You can speak as a leader: The CSA AGM seminar

Each time you want someone else to do something, to achieve common goals, you have the chance to speak as a leader. As people who stutter, we don’t always see ourselves as natural leaders - even if we want to be. Why? That’s the first part the Speaking as a Leader program addresses - how we think. Leadership is something we all have the chance to do in everyday situations. But what sort of leader can you be? In essence, a leader who understands what they can offer, what action they want, and one who knows how to listen properly to find out what other people need.

It starts with you

Speaking as a Leader gets you to examine the barriers you think you have. If you think you are starting from a position of weakness - and ‘think’ is the key word - here are the tools that can help you to speak from a position of strength.

1. What are you thinking?

Do you expect actions and results from what you are saying? Do you expect others to see the value in what you are saying and in what you have to offer? Creating these expectations in yourself and others is crucial to good leadership. Having a vision of what you want to achieve requires a bit of imagination, especially if this is a new way of thinking. As a starting point, I find it particularly helpful to envision a positive response from someone I will be presenting to.

2. What are you saying?

Using four letter words doesn’t make a good impression, and one of the worst offenders is ‘just’ For example, ‘I’m just doing xxx at the moment’, or ‘I just want xxx’ At best it’s false modesty and at worse, lacks all conviction. Once you know what you want, speak with clarity. Preparing precise messages and being succinct will help. Stuttering can be used to advantage here - saying what you need to, but no more.

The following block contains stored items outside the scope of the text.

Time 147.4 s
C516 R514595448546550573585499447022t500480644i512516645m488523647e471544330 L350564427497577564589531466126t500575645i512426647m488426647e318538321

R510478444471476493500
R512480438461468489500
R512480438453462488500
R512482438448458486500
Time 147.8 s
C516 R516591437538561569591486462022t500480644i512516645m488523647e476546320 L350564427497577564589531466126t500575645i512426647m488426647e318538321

3. Are the words in the right order?

It boils down to this: knowing who you are speaking to, what action you want them to take, and what information they need to make that decision. The Speaking as a Leader program uses a script to give structure and order to your communications. If following a structure seems formulaic, I can say with complete conviction that if you are ever have to speak when tired, or when unsure of how to identify and present one part of a complex problem, it gets results.

4. How are you saying it?

Okay, this can be a tough one if it means speaking in a strong, authoritative voice. Nothing wrong with that if done right, but the foundation is really to speak with conviction. That means you own what you are saying, believe it deeply - and have a clear vision of what you want to achieve. Speaking with conviction can definitely be learned if you are passionate, authentic, courageous and honest. Like other speech skills, it sometimes means unlearning old habits to develop your true potential.

These four areas will help you build a strong foundation for all forms of leadership communication. Persuading other people to listen or act can sometimes be easier than persuading yourself. So, as a starting point, find someone this week who you want to act on what you have to say, and follow the four steps outlined above. There’s nothing like a leadership opportunity to bring things into sharp focus.

The Speaking as a Leader workshop for CSA was on March 28 in Toronto. Many thanks to Margo Gouley and Aram Arslanian from The Humphrey Group for their support.